Es ist doch so, dass sich unsere Arbeitswelt insgesamt, aber gerade die Arbeitswelt in den Medien rasant verändert und wir immer mehr, wenn wir auf die Produkte sehen, mit Leuten kooperieren müssen, die uns eigentlich – und zwar gilt das für alle – fremd sind. Plötzlich hat man Programmierer in einem Journalistenteam, um Datenjournalismus machen zu können. Oder man hat Grafiker, um irgendwelche User-Interfaces gescheit umsetzen zu können. Oder man hat Mediengestalter, die allein von der Seite der Inhalte kommen und helfen, die Sachen überhaupt auf die Straße zu bringen. Unsere organisationsentwickelnden Maßnahmen haben sich als extrem fruchtbar erwiesen. Bis hin zu dem Thema, das Sie ja selbst am allerbesten kennen: die Tatsache, dass wir unser erweitertes Direktorium selbst in Organisationsentwicklung weitergebildet haben, was ja erst mal „strange“ ist, – als hätten die Leute keine anderen Sorgen – hat diese Führungsgruppe noch sehr viel stärker miteinander verbunden, miteinander in den Austausch gebracht und sehr viel kompetenter gemacht. Das hat die Atmosphäre noch mal verändert.
(Überlegt) Also, da gibt es eine ganze Menge Sachen: Weil wir klein sind, weil wir arm sind, weil wir Lösungen brauchen, die außerhalb des Finanziellen liegen, sind wir in vielen Sachen einfach früher dran als andere. Das geht los damit, dass wir eine Produktionstochter haben, und das geht weiter damit, dass wir eine Inhalte-Direktion und transparente Budgets für alle unsere Produkte haben. Gehen Sie mal in andere Häuser und fragen, was eine Sendung wirklich kostet! Ich finde das immer wieder schockierend, wie gering ausgebildet Steuerungsmöglichkeiten in anderen Häusern sind, weil die ganz vieles einfach nicht wissen! Bis hin zu den Kulturthemen, wo wir eben, wie beschrieben, Kooperation bewusst bearbeiten und fördern – bis hin zu Produkten, die wir machen. Wir haben 0,75 Prozent des Fernsehvertragsschlüssels: Das ist ungefähr unser spezifisches Gewicht in der ARD – weniger als 1 Prozent! Wir haben eine Sichtbarkeit und eine Wahrnehmung, die einem Viel-, Viel-, Vielfachen von dem entspricht. Ja, warum ist das so? Weil wir auf andere Art und Weise arbeiten, als die meisten anderen das tun!

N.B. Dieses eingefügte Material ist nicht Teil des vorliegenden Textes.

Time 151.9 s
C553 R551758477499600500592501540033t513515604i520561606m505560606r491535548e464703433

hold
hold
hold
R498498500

Insofern glaube ich, gibt es ganz vieles, was man von Radio Bremen übernehmen könnte. Diese Art von Wissenstransfer passiert aber nur sehr, sehr zögerlich.

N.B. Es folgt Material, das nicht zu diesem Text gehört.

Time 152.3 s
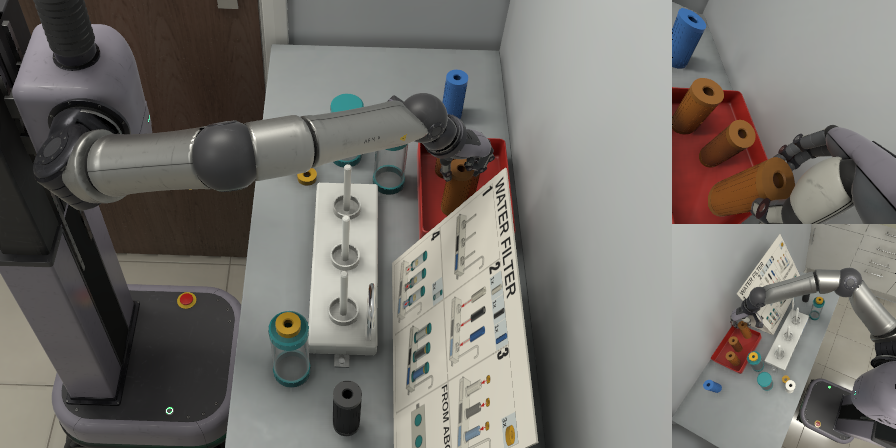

(lacht) Wir hatten mal eine Klausur, die eigentlich eine Inhalteklausur war. Die ist von einem externen Berater moderiert worden. Ich habe mich dann später mal mit ihm unterhalten und er sagte: Sie sind ja vielleicht ein disparater Haufen! Das stimmt auch: Wir sind ein disparater Haufen! Auch das ist besser geworden und die Qualität unserer Diskussionen hat in den letzten Jahren stark zugenommen. Aber ich sag mal, das könnte man natürlich noch ganz anders machen. Das ist nur schwierig, weil da auch Leute sitzen, die sagen: Also, dafür ist meine Zeit doch zu schade. Da gibt es keine Bewusstheit, dass das allen nützen würde. Und insofern – der Meta-, der Helikopter-Blick auf das, was wir da treiben, den nimmt in dieser Gruppe niemand ein.